Account Takeover (ATO)
An attack in which a criminal gains unauthorized control of a legitimate user's account, typically using stolen credentials. Strong MFA and OTP verification are the primary defenses against ATO.
Credential Stuffing
An automated attack that tries username-and-password pairs leaked from one breach against many other sites, exploiting password reuse. Rate limiting, bot detection, and MFA are essential countermeasures.
Brute-Force Attack
An attack that systematically tries many passwords or codes until the correct one is found. Short OTP expiry, attempt limits, and rate limiting make brute-forcing impractical.
Phishing
A social-engineering attack that tricks users into revealing credentials or OTPs through fake messages, sites, or calls.

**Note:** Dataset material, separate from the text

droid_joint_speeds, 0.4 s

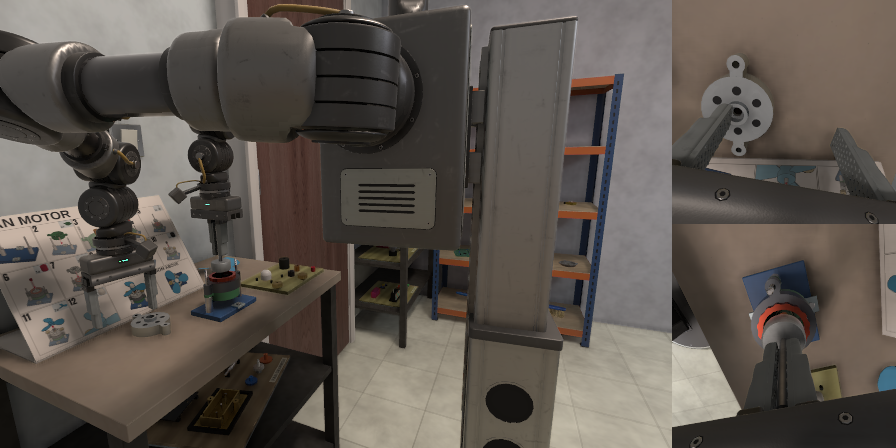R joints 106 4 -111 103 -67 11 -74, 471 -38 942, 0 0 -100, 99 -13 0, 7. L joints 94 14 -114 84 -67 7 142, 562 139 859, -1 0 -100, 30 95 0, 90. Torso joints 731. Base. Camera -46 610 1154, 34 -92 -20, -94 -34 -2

Passkeys and phishing-resistant authentication defeat phishing because there is no reusable secret to hand over.
SIM-Swap Attack
Fraud in which an attacker convinces a mobile carrier to port a victim's phone number to a SIM they control, intercepting SMS OTPs. SIM-swap risk is a key reason to prefer app-based or messaging-channel verification over SMS for high-value accounts.
OTP Interception
Any technique that captures a one-time password in transit, through malware, SS7 network flaws, SIM swaps, or real-time phishing. Short expiry windows and phishing-resistant methods limit the value of an intercepted code.
SMS Pumping (AIT)
Artificially Inflated Traffic fraud in which attackers trigger huge volumes of OTP SMS to premium-rate numbers they profit from, running up a business's messaging bill. Rate limiting, number lookup, and channel routing away from SMS are core defenses.
Man-in-the-Middle (MITM)
An attack where the adversary secretly relays and possibly alters communication between two parties who believe they are talking directly. TLS encryption and phishing-resistant authentication protect against MITM interception of credentials and codes.
Replay Attack
An attack that captures a valid authentication message, such as an OTP or token, and resends it to gain access. One-time use, nonces, and short expiry windows make replays ineffective.
Smishing
Phishing carried out over SMS, where fraudulent texts lure users into clicking malicious links or revealing codes. Branded Sender IDs and user education reduce the success of smishing campaigns.
Vishing
Voice phishing, in which attackers use phone calls to manipulate victims into disclosing credentials, OTPs, or financial details. Vishing often impersonates banks or support agents and pairs with other fraud such as SIM swaps.
Bot Attack
Automated, large-scale abuse carried out by scripts or bot networks, including fake sign-ups, credential stuffing, and OTP-triggering fraud. CAPTCHAs, device fingerprinting, and rate limiting are the front line against bot attacks.